Dalam populasi ESRD pada dialisis, dua analisis meta dari uji coba
terkontrol secara acak telah menunjukkan terapi antihipertensi nonspesifik
dikaitkan dengan penurunan risiko kejadian kardiovaskular , tetapi masih ada
kelangkaan bukti uji klinis yang tersedia untuk memandu pilihan pengobatan
saat merawat hipertensi pada pasien dialisis.
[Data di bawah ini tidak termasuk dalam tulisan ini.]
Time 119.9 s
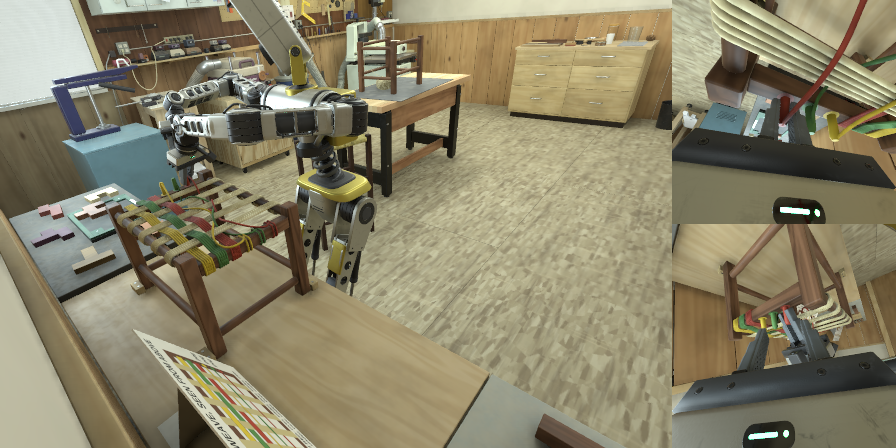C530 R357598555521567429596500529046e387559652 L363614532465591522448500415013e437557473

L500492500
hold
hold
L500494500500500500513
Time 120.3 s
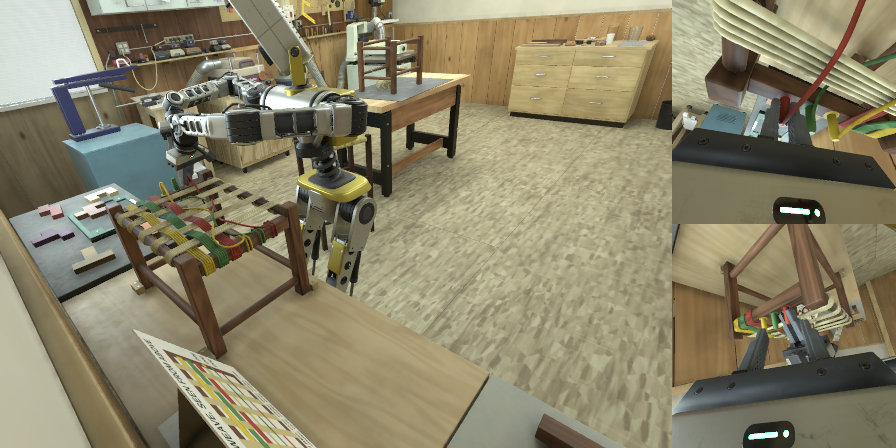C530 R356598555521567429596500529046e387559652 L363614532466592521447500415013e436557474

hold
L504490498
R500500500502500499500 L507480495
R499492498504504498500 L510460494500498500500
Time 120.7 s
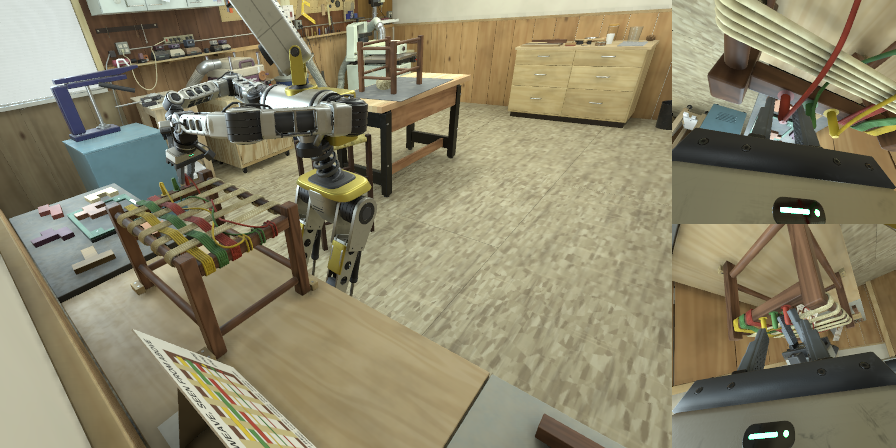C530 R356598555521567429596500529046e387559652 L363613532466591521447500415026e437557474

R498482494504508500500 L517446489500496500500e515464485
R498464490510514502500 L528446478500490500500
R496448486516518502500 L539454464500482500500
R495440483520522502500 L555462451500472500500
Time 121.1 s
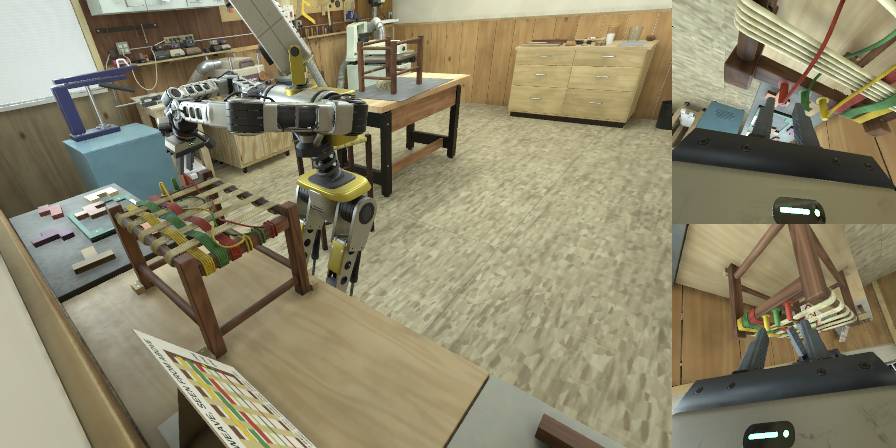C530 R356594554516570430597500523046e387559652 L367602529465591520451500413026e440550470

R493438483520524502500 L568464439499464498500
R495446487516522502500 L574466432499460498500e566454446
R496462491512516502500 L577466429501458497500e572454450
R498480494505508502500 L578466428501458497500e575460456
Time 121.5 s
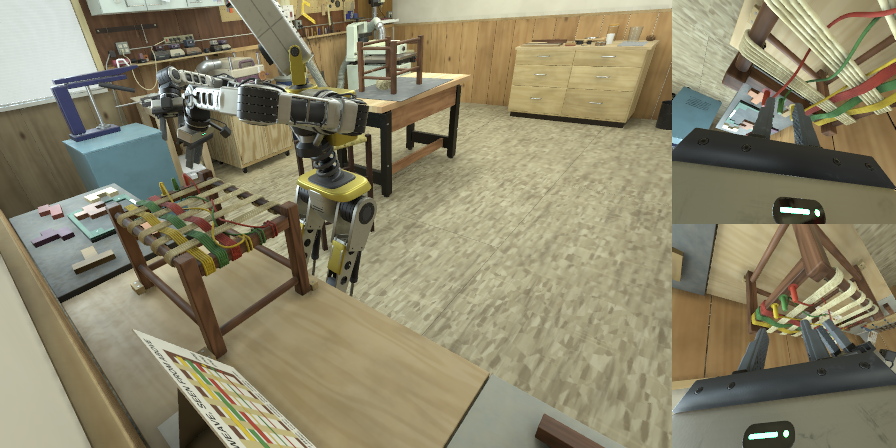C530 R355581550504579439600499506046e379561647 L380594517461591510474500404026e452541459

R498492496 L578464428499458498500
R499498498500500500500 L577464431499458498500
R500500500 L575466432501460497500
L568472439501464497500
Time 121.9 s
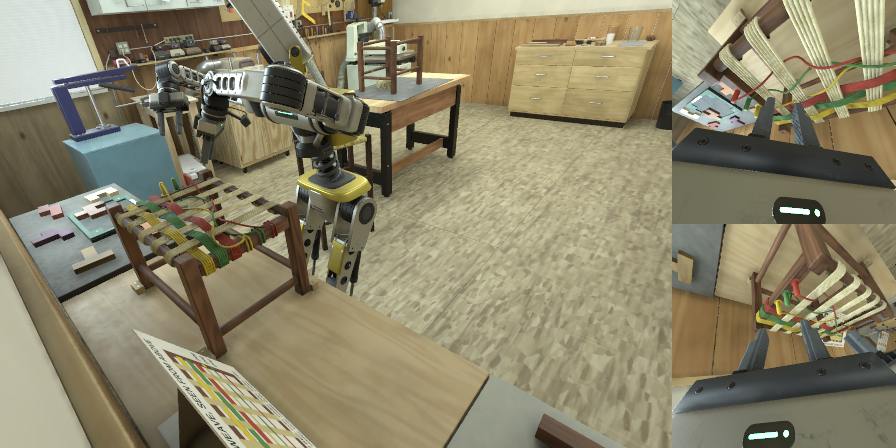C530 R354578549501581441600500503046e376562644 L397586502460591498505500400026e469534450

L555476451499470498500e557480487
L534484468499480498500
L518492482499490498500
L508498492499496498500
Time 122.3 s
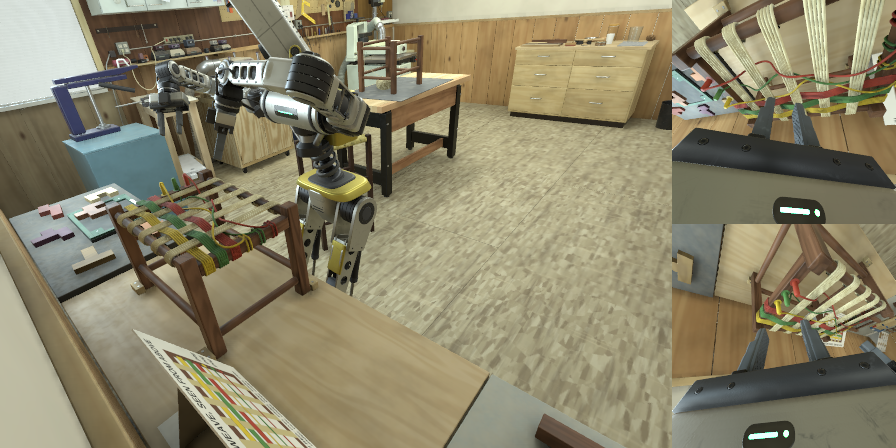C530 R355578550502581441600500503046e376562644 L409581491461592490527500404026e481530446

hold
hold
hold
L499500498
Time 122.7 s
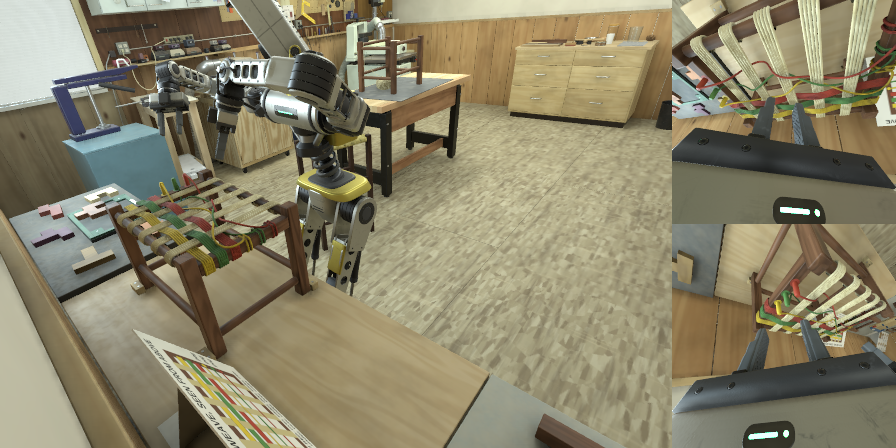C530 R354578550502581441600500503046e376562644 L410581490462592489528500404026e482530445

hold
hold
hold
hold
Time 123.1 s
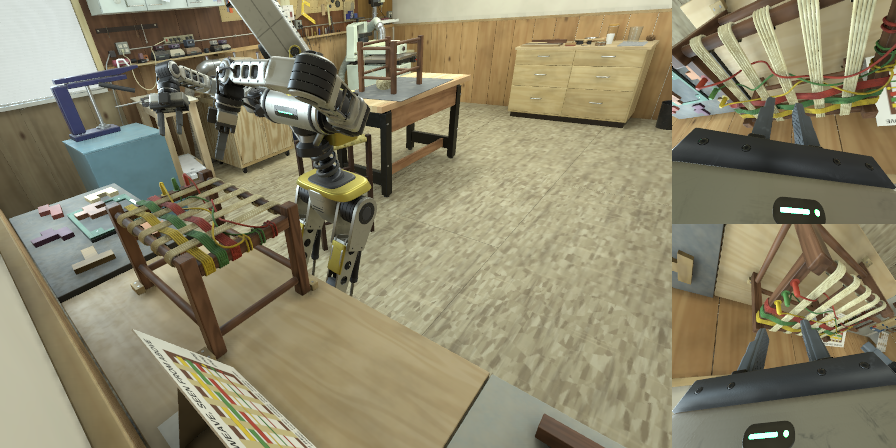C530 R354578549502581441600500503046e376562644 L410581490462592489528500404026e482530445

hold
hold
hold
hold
Uji coba Hipertensi pada Pasien
Hemodialisis yang Diobati dengan Atenolol atau Lisinopril (HDPAL) mulai
menjawab kekurangan tersebut. Percobaan ini mengacak 200 pasien HD baik
dengan hipertensi didefinisikan sebagai 44 jam interdialytic rawat jalan BP ≥
135/85 dan dengan hipertrofi ventrikel kiri untuk terapi antihipertensi dengan
rejimen berdasarkan label terbuka atenolol versus lisinopril untuk
pengurangan hipertrofi ventrikel kiri sebagai titik akhir primer . Selama 1
tahun pasien dirawat dengan antihipertensi tambahan dan pengurangan berat
badan untuk menjaga BP ≤ 140/90 diperiksa setiap bulan. Uji coba
dihentikan lebih awal karena efek samping serius yang berlebihan pada
kelompok lisinopril, dan hasil akhir yang tidak berbeda signifikan antar
kelompok pada saat penelitian dihentikan.
Terlepas hasil studi yang negatif atau berbahaya, mereka mungkin masih
menawarkan kontribusi berharga untuk akumulasi pengetahuan di lapangan
dan memberikan informasi baru kepada penyedia untuk membangun praktik
berbasis bukti mereka. Hasil terbaru dalam studi CKD tidak
merekomendasikan untuk menggunakan pemasangan stent arteri ginjal,
denervasi ginjal, terapi ACEi ganda dan ARB, obat ACEi atau ARB sebagai
terapi lini pertama pada HD disertai CKD, dan target TD yang ketat pada
CKD. Lebih lanjut, hasil positif baru-baru ini membuat kami
mempertanyakan paradigma lama untuk menghindari diuretik seperti tiazid
pada CKD lanjut, menekankan kembali kemanjuran pembatasan natrium
dan di antara pasien hemodialisis mendorong kami untuk menggunakan
atenolol sebagai terapi antihipertensi lini pertama.